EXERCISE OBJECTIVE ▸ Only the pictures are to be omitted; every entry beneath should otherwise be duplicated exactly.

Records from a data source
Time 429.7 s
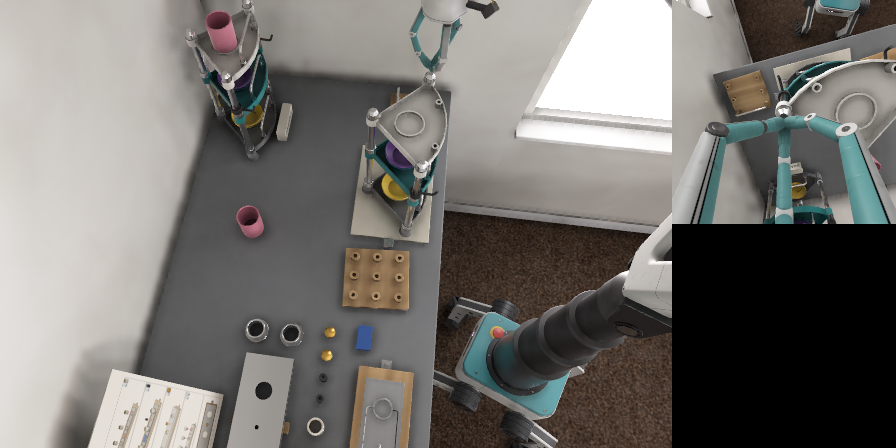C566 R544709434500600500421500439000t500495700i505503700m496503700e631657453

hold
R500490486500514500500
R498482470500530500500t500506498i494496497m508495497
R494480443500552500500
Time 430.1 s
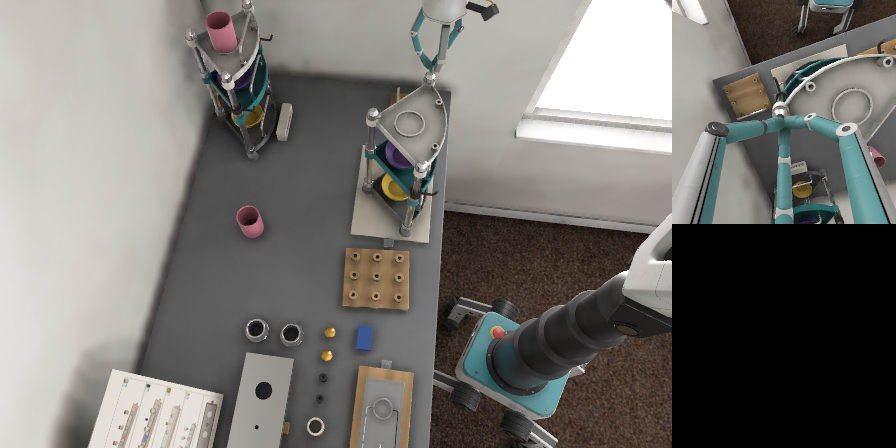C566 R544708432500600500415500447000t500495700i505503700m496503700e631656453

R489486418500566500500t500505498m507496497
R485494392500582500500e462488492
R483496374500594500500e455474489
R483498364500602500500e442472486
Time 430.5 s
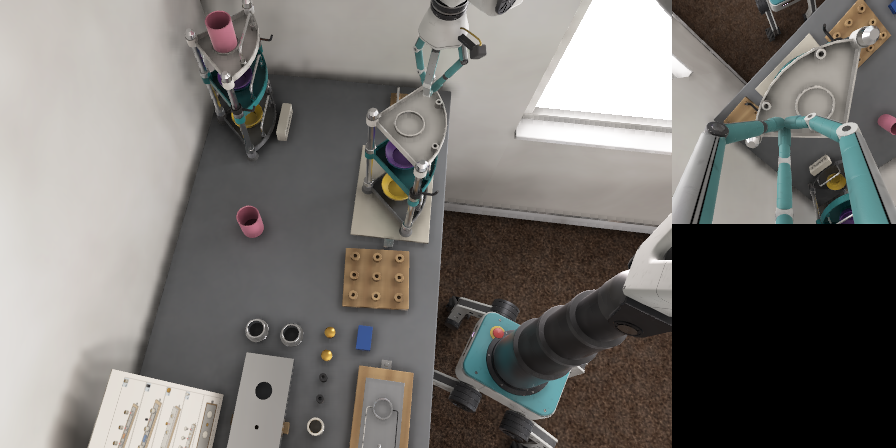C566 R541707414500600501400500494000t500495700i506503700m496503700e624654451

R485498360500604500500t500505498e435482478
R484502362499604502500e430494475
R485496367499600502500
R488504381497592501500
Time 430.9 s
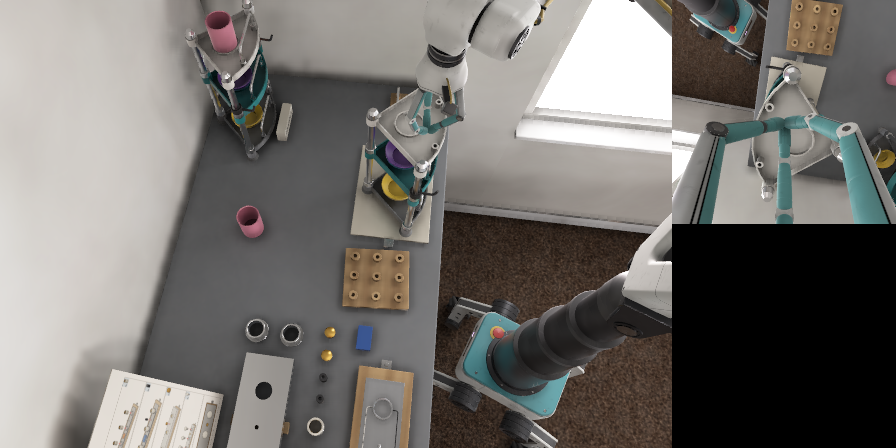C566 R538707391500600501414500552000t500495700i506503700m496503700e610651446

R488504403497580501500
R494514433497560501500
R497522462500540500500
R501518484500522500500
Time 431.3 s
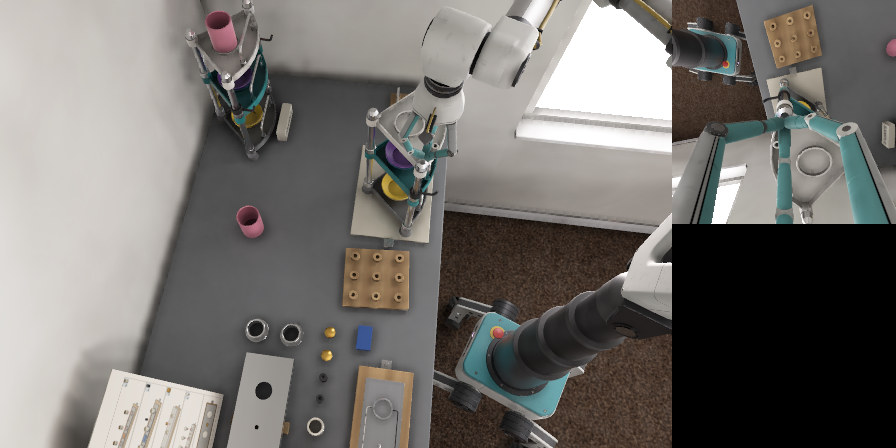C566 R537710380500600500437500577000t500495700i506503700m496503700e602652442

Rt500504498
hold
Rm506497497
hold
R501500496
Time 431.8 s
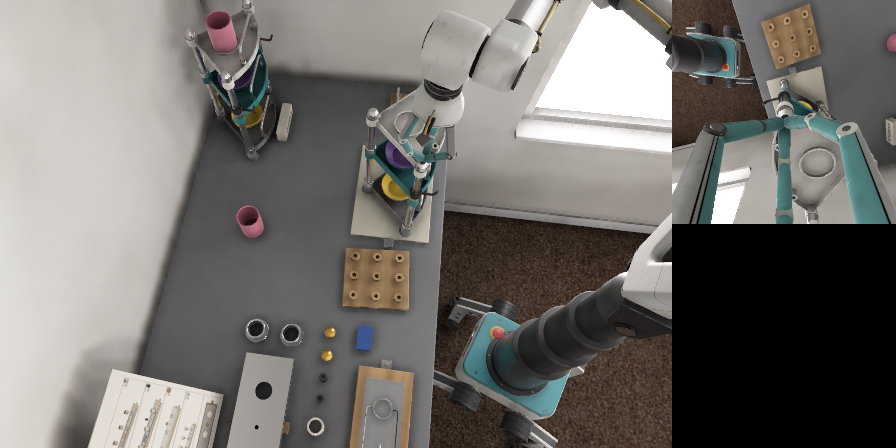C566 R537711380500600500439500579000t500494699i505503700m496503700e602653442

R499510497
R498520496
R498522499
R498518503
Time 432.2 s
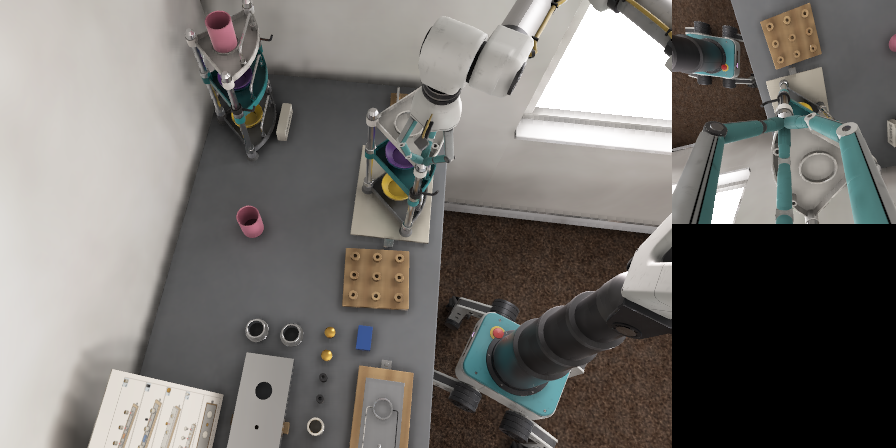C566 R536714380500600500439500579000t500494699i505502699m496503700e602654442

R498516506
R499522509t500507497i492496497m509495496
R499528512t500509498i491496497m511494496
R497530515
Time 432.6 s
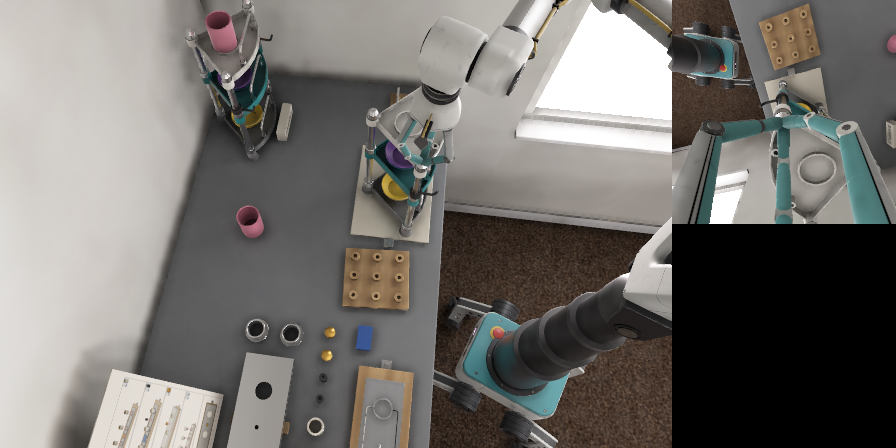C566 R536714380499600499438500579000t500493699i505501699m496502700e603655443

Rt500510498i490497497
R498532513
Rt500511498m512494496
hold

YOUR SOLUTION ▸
Time 429.7 s
C566 R544709434500600500421500439000t500495700i505503700m496503700e631657453

hold
R500490486500514500500
R498482470500530500500t500506498i494496497m508495497
R494480443500552500500
Time 430.1 s
C566 R544708432500600500415500447000t500495700i505503700m496503700e631656453

R489486418500566500500t500505498m507496497
R485494392500582500500e462488492
R483496374500594500500e455474489
R483498364500602500500e442472486
Time 430.5 s
C566 R541707414500600501400500494000t500495700i506503700m496503700e624654451

R485498360500604500500t500505498e435482478
R484502362499604502500e430494475
R485496367499600502500
R488504381497592501500
Time 430.9 s
C566 R538707391500600501414500552000t500495700i506503700m496503700e610651446

R488504403497580501500
R494514433497560501500
R497522462500540500500
R501518484500522500500
Time 431.3 s
C566 R537710380500600500437500577000t500495700i506503700m496503700e602652442

Rt500504498
hold
Rm506497497
hold
R501500496
Time 431.8 s
C566 R537711380500600500439500579000t500494699i505503700m496503700e602653442

R499510497
R498520496
R498522499
R498518503
Time 432.2 s
C566 R536714380500600500439500579000t500494699i505502699m496503700e602654442

R498516506
R499522509t500507497i492496497m509495496
R499528512t500509498i491496497m511494496
R497530515
Time 432.6 s
C566 R536714380499600499438500579000t500493699i505501699m496502700e603655443

Rt500510498i490497497
R498532513
Rt500511498m512494496
hold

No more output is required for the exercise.